The Wall Street Journal’s “Tinkering Makes Comeback Amid Crisis” stirred my thoughts on the limits of America’s dependence on a knowledge-based economy. The article focused on engineering students at prestige universities wanting to actually create physical things. Students are migrating from the virtual world of software science to hobby-ing with computer controlled milling machines in their dorm rooms, school workshops and membership machine shop clubs.

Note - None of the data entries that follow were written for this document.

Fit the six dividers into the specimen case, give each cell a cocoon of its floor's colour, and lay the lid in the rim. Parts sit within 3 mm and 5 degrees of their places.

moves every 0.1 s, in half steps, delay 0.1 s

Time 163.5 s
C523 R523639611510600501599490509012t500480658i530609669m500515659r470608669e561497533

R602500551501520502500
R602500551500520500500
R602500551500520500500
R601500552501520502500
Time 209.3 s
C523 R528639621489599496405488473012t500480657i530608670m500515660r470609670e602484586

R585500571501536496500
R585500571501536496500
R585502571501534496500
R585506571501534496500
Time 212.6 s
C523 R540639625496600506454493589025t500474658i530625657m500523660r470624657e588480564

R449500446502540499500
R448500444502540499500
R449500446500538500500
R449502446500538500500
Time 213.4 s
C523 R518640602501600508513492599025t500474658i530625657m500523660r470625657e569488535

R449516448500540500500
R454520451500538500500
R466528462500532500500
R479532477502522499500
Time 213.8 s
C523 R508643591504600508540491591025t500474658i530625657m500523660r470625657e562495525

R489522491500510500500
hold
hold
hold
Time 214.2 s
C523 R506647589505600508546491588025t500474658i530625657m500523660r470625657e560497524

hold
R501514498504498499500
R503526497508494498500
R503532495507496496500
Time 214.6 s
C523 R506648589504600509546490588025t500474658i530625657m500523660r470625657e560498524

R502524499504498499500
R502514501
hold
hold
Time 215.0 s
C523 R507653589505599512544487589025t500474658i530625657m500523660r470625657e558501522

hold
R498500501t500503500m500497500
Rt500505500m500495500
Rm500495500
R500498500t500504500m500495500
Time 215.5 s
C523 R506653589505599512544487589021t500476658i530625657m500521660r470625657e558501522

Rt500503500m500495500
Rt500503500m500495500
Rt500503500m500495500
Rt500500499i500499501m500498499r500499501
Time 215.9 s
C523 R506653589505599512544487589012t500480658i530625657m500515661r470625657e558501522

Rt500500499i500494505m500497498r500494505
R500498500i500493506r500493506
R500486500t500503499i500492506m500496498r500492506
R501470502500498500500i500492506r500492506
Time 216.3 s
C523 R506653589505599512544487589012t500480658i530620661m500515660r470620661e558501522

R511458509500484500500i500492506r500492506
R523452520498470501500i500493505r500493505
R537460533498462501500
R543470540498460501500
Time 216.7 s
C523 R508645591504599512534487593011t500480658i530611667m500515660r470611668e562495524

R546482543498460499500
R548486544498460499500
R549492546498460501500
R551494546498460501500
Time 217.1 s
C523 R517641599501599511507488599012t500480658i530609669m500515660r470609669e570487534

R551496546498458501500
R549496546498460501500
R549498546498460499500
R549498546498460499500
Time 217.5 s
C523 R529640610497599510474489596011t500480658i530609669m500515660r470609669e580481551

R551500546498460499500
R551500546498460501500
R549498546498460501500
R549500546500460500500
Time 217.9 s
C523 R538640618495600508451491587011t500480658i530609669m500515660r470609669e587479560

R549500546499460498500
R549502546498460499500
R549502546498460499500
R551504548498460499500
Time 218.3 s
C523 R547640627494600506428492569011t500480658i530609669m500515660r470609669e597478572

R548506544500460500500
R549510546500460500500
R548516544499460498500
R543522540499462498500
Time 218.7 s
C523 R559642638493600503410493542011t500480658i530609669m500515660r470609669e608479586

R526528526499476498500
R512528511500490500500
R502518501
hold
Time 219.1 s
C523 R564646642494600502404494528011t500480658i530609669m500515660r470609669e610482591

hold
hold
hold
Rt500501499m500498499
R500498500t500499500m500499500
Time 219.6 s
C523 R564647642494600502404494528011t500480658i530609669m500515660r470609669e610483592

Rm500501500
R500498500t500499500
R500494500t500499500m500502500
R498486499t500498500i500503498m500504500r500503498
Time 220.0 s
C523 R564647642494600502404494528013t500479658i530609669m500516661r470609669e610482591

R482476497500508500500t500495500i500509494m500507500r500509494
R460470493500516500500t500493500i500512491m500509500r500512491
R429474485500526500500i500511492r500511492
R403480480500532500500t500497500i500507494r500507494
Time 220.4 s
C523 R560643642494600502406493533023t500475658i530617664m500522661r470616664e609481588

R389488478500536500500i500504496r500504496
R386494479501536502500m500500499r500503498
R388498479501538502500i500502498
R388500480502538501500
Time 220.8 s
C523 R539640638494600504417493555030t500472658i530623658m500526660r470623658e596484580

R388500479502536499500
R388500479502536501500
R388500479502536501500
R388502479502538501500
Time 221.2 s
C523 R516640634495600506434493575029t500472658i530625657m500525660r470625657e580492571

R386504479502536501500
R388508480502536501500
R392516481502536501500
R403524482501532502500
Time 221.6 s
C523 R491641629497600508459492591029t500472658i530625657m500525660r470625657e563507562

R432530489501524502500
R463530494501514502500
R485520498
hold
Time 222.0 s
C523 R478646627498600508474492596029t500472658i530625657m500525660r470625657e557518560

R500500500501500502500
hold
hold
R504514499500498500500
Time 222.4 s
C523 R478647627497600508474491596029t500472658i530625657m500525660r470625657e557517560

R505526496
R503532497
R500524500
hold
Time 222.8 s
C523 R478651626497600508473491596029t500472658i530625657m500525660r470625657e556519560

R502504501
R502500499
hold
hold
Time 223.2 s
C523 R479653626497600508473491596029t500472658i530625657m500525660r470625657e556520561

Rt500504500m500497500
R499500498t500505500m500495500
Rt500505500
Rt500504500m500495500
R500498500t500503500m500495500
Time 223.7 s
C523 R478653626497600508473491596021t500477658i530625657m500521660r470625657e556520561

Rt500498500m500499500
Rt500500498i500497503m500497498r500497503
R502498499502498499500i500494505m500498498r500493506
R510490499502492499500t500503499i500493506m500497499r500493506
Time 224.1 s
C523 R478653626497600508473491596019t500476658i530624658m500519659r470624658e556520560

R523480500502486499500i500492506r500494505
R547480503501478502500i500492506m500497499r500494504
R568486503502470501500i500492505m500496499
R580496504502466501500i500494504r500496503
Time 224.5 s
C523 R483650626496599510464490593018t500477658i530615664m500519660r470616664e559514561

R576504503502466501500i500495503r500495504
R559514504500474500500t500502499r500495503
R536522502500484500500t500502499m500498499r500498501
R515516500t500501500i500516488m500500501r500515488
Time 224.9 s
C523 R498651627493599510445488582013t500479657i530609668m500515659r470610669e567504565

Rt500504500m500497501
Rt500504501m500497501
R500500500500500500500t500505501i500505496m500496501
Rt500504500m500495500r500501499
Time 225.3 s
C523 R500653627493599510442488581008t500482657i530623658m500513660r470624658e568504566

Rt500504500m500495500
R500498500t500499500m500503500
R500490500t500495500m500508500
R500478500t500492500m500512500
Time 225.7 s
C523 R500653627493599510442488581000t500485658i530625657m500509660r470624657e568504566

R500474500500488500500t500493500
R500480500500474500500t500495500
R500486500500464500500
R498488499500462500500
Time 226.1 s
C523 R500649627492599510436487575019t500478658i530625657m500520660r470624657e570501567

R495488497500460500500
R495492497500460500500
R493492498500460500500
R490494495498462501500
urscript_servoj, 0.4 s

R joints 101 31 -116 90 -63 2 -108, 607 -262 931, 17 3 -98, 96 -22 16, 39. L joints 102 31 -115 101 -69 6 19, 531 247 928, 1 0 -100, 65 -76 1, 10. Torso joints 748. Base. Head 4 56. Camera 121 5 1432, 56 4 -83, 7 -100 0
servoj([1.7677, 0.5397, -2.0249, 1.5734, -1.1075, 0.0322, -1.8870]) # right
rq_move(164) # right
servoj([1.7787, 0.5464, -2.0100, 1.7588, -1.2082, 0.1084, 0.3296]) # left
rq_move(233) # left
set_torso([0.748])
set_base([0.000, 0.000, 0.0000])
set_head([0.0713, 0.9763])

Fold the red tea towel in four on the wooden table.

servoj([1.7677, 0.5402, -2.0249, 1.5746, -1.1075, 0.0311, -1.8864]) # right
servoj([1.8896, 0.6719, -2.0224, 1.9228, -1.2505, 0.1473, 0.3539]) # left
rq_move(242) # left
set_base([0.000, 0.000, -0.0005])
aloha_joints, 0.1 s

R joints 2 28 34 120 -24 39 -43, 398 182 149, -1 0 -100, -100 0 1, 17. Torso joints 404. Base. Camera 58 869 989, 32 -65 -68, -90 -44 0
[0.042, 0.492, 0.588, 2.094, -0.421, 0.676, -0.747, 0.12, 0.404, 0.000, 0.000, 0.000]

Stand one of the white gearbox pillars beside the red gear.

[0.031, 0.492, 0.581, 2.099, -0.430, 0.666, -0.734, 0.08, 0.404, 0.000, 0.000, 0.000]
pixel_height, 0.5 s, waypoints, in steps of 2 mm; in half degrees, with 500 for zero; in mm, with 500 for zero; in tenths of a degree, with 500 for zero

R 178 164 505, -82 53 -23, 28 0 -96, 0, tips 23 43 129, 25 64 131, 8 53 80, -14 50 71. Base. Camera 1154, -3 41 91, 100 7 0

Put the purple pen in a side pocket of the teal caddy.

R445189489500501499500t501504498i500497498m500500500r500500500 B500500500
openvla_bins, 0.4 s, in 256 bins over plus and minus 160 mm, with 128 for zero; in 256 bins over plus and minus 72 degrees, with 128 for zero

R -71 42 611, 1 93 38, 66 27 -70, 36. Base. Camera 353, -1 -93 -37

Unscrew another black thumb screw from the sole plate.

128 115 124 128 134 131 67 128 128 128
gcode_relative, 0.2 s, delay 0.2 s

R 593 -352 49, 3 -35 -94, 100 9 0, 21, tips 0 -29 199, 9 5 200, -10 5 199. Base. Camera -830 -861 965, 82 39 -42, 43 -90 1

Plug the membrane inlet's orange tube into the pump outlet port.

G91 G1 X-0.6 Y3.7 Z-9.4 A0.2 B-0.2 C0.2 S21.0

The Journal’s “Obama to Warn Asia Against Relying on U.S. Consumers” reports that the President is reiterating his call for the US to get back to making things for itself and the rest of the world. In “Larry Summers and Jeff Immelt Preparing for Post-Consumer Economy” and "US Needs to Convert from a Consumer to an Industrial Economy", I highlighted that companies such as Eaton (ETN), Ingersoll-Rand (IR), Parker Hannifin (PH) and Rockwell Automation (ROK) could be the beneficiaries. Now it appears that both the President and these companies are developing a young following.
While the President will be emphasizing balance during his Asian trip, the underlying message to the world is that the US consumer is finished, spent out, and will never return. The President doesn’t want foreigners to lend us any more of our own money to buy any more of their trinkets. The inherent conflict between the Administration and the Federal Reserve is the sustainability of our economy based on recycled dollars. Obama would rather recycle the Pound, Euro, Yuan and Yen in our favor. Bernanke still believes that the US consumer will save the world.
The previous conventional wisdom was that it is too expensive to make anything in the US, so we must concentrate on the high value-adding knowledge-based economy to be competitive. That proved a failure as each time the Fed pumped up the “economy”, i.e. money supply, it only created asset bubbles – not more industrial capacity or real innovation. True innovation and the real knowledge-based industries evolve in fits and starts; therefore they will never be enough to drive an economy as large as the US.
Now it’s time to take a step out of fantasyland. The US needs a “core” economy that supports all skill levels, personal spending that matches personal income, and an energy policy that matches consumption with its percentage of the world population and its accesses to resources.
Whether the Fed likes it or not, the central bank can no longer play US consumers like a violin. We are already diverting too large a portion of our consumption to energy. So that leaves the availability of work for all skill levels as the central focus.
It is time to end all the rhetoric about the need for better education and fair trade for the US to compete in the world. Both are overused excuses in the same manner as pharmaceutical companies say they must gouge consumers to support research. While the quality of our education varies substantially, the high-end is still extremely competitive. Education and skills are not stubbing our economy. And trade will become fairer as our consumers adjust spending to match their incomes.
So what will force the economy to reindustrialize? I believe it will come when many of the knowledge-based commerce businesses such as banking, finance and accounting become utilities. Yes, the Bank of America (BAC) Electric Co., the Citigroup (C) Electric Co., the JP Morgan (JPM) Electric Co., the Wells Fargo (WFC) Electric Co., and even the Faux Goldman Sachs (GS) Virtual “We are not a retail bank” Electric Co. As services lose their ability to value-add, industrials will pick up the slack and jobs will fill in at all skill levels.
I am not advocating the doom of the knowledge-based technology sector, just a substantial decline in the knowledge-based services sector because of the realization that most services have never been value adding. And non-value adding services could never have been the foundation of a sustainable economy.
I am betting that President Obama’s vision of the US and world economies will be right by default.
Disclosures: Author is long BAC, C and WFC.